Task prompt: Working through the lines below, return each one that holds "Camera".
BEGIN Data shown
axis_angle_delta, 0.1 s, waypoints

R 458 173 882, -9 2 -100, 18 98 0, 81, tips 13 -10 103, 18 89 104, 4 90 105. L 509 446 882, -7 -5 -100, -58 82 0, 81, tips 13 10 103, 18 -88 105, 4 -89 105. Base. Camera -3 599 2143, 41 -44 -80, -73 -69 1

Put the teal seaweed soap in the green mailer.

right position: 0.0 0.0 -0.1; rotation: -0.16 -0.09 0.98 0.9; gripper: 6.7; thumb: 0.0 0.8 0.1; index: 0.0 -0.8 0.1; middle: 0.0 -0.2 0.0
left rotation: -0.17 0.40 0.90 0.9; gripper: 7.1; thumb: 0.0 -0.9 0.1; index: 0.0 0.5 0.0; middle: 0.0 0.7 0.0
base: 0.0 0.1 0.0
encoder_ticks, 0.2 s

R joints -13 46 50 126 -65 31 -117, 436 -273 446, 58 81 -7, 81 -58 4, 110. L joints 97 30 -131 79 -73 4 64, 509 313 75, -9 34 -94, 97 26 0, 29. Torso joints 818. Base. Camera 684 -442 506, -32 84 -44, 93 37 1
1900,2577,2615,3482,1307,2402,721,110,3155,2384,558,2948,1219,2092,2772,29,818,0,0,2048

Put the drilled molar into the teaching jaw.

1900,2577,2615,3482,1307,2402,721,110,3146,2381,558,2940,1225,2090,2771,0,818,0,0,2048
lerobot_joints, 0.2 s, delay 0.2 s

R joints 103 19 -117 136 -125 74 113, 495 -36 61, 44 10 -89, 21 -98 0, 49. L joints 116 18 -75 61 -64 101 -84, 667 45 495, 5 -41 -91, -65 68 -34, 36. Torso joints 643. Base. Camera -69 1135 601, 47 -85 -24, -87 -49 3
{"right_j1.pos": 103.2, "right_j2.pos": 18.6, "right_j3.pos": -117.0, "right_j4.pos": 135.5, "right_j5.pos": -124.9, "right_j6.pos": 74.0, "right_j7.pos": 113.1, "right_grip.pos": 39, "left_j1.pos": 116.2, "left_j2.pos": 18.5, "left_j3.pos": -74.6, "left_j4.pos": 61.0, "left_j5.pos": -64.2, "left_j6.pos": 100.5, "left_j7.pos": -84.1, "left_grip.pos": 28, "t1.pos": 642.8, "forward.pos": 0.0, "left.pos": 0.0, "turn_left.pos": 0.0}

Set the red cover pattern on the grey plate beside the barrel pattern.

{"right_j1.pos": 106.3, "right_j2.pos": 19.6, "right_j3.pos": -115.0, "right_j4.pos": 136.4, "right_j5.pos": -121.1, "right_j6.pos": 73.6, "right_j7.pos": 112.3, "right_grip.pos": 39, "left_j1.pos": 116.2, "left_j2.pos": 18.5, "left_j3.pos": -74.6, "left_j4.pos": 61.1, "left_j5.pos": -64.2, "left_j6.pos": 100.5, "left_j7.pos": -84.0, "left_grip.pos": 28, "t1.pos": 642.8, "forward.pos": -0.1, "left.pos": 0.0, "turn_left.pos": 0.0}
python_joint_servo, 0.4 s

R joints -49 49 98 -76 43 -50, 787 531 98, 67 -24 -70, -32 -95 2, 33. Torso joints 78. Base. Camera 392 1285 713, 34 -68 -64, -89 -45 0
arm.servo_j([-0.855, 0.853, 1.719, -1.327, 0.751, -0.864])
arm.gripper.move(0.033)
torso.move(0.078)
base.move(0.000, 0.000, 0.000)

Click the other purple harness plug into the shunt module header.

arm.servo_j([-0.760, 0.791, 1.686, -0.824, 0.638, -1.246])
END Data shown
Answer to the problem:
R 458 173 882, -9 2 -100, 18 98 0, 81, tips 13 -10 103, 18 89 104, 4 90 105. L 509 446 882, -7 -5 -100, -58 82 0, 81, tips 13 10 103, 18 -88 105, 4 -89 105. Base. Camera -3 599 2143, 41 -44 -80, -73 -69 1
R joints -13 46 50 126 -65 31 -117, 436 -273 446, 58 81 -7, 81 -58 4, 110. L joints 97 30 -131 79 -73 4 64, 509 313 75, -9 34 -94, 97 26 0, 29. Torso joints 818. Base. Camera 684 -442 506, -32 84 -44, 93 37 1
R joints 103 19 -117 136 -125 74 113, 495 -36 61, 44 10 -89, 21 -98 0, 49. L joints 116 18 -75 61 -64 101 -84, 667 45 495, 5 -41 -91, -65 68 -34, 36. Torso joints 643. Base. Camera -69 1135 601, 47 -85 -24, -87 -49 3
R joints -49 49 98 -76 43 -50, 787 531 98, 67 -24 -70, -32 -95 2, 33. Torso joints 78. Base. Camera 392 1285 713, 34 -68 -64, -89 -45 0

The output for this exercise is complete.